Other Worlds
One of the themes that has never left me, often since early childhood, is journeys to other worlds. I used to imagine other planets, preparations for departure and the voyage to them, new landscapes, the feelings that accompany the sight of alien skies, other suns and moons, looking at Earth from very far away, and so on. It thrilled me, while at the same time filling me with a deep calm mixed with bottomless sadness. I had the sense of looking into an inevitable future, joined to a great grief for everything that must disappear on the way toward that future.
I do not so much believe as observe that recurring themes arrange themselves, for each person who allows them to return and gradually reveal themselves ever more fully, into a kind of map and a set of signposts. Leading to what? Who knows—perhaps to one’s own destiny and the meaning of being. It is hard to believe in that, but harder still not to believe in anything at all. So I believe cautiously: I do not question too much, I simply listen and watch, and when I hear or glimpse something, I follow.
At the same time, I am not, and never have been, a great fan of science fiction. I never devoured Lem or von Däniken; Star Trek, Star Wars, and especially Dune bore me. If anything, it is Douglas Adams and Vonnegut who speak to me, though probably not because of their journeys to other worlds. What reaches me most powerfully in otherworldliness is its expression of the truth that we ourselves are strangers in a strange reality, and that every encounter with another organism is an encounter with an alien.

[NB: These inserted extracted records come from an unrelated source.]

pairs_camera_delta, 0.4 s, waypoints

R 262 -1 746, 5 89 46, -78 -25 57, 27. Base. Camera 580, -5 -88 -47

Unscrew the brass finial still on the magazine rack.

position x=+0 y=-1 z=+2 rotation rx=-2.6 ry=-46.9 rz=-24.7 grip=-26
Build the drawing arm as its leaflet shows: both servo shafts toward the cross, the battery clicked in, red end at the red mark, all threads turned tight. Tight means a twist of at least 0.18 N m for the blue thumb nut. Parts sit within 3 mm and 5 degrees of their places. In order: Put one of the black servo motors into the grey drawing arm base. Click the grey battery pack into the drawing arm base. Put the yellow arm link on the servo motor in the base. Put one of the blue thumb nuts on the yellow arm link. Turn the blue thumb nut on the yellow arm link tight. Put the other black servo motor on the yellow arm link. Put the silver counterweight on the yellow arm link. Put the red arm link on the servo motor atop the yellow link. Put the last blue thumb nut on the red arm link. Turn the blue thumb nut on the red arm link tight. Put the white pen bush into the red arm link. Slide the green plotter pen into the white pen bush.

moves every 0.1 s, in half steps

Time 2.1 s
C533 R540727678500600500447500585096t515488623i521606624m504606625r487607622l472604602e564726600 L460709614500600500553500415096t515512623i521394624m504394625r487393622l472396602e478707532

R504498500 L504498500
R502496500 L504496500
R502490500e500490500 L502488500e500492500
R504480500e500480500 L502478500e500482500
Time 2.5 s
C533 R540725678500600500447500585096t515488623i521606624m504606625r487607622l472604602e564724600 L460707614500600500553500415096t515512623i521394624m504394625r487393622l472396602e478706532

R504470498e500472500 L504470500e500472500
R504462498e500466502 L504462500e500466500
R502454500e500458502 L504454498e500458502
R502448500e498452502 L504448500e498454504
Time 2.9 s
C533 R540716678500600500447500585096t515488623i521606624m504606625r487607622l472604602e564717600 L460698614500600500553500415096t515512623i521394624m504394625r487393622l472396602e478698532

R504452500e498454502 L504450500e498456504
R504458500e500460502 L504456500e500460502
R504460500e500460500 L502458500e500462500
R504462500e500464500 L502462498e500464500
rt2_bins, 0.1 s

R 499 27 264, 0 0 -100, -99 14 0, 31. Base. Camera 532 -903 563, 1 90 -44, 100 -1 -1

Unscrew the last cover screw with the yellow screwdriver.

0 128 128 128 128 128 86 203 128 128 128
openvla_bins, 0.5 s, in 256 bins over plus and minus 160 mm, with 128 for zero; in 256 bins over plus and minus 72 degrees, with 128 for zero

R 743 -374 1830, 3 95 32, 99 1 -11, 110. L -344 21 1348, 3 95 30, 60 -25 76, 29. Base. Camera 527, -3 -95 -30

About ten years ago I came across Michel Faber. Under the Skin astonished and terrified me, both as a novel and as Jonathan Glazer’s film; The Crimson Petal and the White delighted me; and from the very beginning I have seen his last novel, The Book of Strange New Things—an intergalactic marital breakdown combined with the story of a Christian mission to an alien civilization—as an opera. And for those ten years I have been striving to bring that opera into being. In various ways: trying, unsuccessfully, to persuade Faber to write the libretto, speaking with several people about these plans, from time to time receiving signals that it might now be possible, only for the plan, so far, always to be called off. But I am patient, and convinced that in the end it will happen. Perhaps this exceptionally long span of time, even by the often uneven logistical standards of large operatic undertakings, has helped the subject to mature. I have the feeling that over these ten years the opera has arranged itself in my mind. Until recently, without a specific libretto, indeed without any concrete particulars at all, and yet clearly, as a whole other world into which I can now peer and summon before my eyes and ears. It is crystallizing around a text that has also emerged recently—written by David Pountney—and I am taking it apart, putting it back together, asking questions—of myself and of the author—about meanings, details, and so on, and shaping the score, although I still have no complete certainty what will become of it. So be it. It is not the first time I have written without certainty. Certainty is a rare luxury in this world, and probably in others too.
So once again: she and he and someone else. And a series of close encounters and misunderstandings. Under an alien sky.